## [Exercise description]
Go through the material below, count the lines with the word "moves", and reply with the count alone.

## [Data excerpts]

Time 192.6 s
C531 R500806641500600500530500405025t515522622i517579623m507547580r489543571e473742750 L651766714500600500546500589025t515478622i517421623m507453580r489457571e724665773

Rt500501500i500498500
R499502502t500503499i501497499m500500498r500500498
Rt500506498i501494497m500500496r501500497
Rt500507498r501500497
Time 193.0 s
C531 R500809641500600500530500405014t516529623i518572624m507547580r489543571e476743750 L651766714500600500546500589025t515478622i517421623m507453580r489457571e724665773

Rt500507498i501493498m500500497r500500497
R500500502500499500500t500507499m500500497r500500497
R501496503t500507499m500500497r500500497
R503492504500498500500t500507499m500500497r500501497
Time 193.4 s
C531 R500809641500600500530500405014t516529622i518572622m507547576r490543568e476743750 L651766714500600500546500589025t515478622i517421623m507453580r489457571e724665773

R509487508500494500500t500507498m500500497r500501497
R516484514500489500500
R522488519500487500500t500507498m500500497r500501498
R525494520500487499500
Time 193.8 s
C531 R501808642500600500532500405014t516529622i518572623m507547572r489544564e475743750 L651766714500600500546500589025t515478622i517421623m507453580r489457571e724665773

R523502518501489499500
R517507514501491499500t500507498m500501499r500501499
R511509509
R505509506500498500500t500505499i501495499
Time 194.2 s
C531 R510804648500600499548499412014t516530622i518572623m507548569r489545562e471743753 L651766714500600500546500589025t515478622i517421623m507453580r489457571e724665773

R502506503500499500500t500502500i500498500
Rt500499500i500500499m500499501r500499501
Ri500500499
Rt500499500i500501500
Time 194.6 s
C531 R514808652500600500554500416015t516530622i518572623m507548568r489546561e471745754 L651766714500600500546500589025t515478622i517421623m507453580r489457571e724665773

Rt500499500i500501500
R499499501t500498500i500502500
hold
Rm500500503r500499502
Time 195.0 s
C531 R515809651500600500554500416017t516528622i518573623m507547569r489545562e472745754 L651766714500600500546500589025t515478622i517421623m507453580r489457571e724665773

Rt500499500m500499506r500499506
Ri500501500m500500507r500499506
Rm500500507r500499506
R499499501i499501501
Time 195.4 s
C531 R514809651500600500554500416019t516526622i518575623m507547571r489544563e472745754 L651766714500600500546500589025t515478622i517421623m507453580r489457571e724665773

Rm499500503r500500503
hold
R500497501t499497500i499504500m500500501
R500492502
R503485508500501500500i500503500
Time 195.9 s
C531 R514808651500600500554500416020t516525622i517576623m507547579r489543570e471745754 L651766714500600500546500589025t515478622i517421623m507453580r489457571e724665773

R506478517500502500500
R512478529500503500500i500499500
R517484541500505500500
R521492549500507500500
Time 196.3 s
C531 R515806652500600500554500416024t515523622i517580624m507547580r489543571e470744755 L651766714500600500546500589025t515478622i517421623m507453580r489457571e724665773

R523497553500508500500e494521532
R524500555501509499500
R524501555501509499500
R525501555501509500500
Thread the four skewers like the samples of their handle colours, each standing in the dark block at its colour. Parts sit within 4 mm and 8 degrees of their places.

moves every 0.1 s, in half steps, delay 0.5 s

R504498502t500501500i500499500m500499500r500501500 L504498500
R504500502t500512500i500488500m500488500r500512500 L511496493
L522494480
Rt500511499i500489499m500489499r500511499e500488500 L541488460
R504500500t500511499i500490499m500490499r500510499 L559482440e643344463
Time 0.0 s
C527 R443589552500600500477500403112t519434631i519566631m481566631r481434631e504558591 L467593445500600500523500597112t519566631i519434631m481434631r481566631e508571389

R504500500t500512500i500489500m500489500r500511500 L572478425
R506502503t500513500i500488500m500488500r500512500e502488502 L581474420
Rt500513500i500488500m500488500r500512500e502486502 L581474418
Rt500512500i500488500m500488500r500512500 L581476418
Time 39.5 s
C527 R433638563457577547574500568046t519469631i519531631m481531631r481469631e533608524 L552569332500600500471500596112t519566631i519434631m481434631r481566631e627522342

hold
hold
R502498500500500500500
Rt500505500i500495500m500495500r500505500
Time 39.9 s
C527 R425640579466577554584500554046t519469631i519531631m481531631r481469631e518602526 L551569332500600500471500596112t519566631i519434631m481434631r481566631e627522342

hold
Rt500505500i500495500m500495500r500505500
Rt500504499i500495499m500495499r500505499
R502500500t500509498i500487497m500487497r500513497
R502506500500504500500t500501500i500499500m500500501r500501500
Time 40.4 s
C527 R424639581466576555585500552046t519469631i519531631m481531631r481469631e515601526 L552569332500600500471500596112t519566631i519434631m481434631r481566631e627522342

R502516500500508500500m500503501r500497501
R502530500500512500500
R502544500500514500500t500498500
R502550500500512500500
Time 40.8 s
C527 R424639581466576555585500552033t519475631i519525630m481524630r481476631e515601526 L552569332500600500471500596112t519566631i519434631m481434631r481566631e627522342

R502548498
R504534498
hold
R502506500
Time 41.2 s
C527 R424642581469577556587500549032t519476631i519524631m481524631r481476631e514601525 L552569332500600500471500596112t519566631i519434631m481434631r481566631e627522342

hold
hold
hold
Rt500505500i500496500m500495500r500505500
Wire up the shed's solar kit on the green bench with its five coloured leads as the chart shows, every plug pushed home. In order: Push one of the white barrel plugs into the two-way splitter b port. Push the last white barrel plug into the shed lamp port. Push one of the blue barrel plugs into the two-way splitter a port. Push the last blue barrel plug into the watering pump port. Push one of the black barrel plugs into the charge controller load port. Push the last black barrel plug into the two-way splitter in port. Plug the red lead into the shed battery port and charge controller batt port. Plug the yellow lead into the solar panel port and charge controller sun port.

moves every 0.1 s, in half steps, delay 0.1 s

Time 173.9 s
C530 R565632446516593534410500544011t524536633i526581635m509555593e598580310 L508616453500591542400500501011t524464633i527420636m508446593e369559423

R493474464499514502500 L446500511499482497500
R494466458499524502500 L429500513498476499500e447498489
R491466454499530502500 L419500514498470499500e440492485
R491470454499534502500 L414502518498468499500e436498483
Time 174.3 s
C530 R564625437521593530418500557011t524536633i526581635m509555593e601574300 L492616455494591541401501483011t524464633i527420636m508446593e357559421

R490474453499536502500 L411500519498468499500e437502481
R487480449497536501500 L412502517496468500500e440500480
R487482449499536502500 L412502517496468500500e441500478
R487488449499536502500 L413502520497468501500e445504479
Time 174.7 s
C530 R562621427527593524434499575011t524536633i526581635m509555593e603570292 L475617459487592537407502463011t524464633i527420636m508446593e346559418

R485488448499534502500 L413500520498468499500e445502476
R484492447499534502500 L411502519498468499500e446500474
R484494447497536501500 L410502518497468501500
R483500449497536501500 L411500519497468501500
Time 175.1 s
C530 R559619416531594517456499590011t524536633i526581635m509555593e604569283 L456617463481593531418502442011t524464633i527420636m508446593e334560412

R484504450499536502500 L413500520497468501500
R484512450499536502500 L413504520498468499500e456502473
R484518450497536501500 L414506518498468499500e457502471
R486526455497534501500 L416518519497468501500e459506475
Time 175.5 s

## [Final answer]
2